On Wed, Mar 24, 2004 at 12:20:58PM -0800, Stas Bekman wrote:
I completely agree with you, Hugo. But I'm also sure that you know that when something doesn't work under -T a frustrated user simply turns it off. So:
"Well yes it does, in an untainted environment"
is really, not it doesn't work. I'd rather relax taint checking in certain places, rather than have the user turn it off completely. Certainly documenting the issue should be helpful.

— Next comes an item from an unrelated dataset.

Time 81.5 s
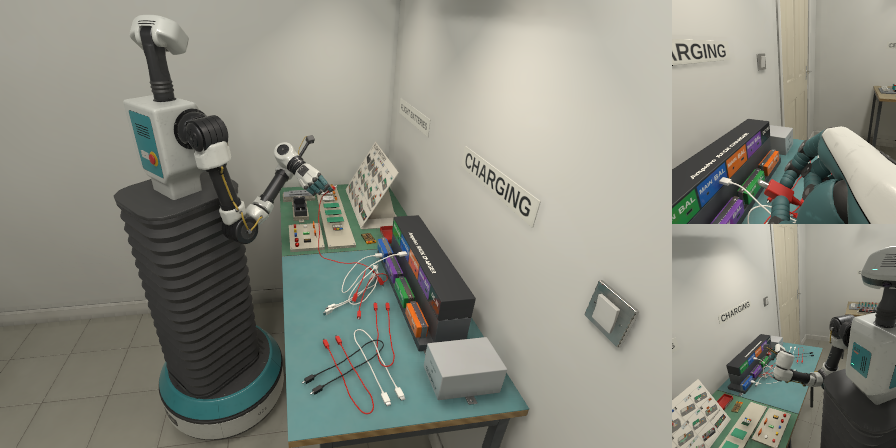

Whether relxed tainting is superior to no tainting is surely dependent on your view of tainting, to whit:
1) If tainting is a security measure to prevent malicious attackers (e.g., as used in suid scripts), then a relaxed tainting provides a false sense of security, and at least no tainting lets you know that the script is not to be trusted.
2) If tainting is a bit like warnings, in that it's a helpful warning measure to assist in catching a number of common issues but not a guarantee of anything, then as you say, a relaxed taint that's used is better than none at all.
Agreed for the general case. But it doesn't apply to this case. Because:
#!/usr/bin/perl -T require Foo; print $Foo::Version;
and
#!/usr/bin/perl -T
my $version = parse_version_untaint_source('Foo');
print $version;are *exactly* the same from the security point of view, because require() ignores the tainting flag.
So if you *do* trust require() of a random file to acquire its version, you ought to trust parse_version_untaint_source() just the same.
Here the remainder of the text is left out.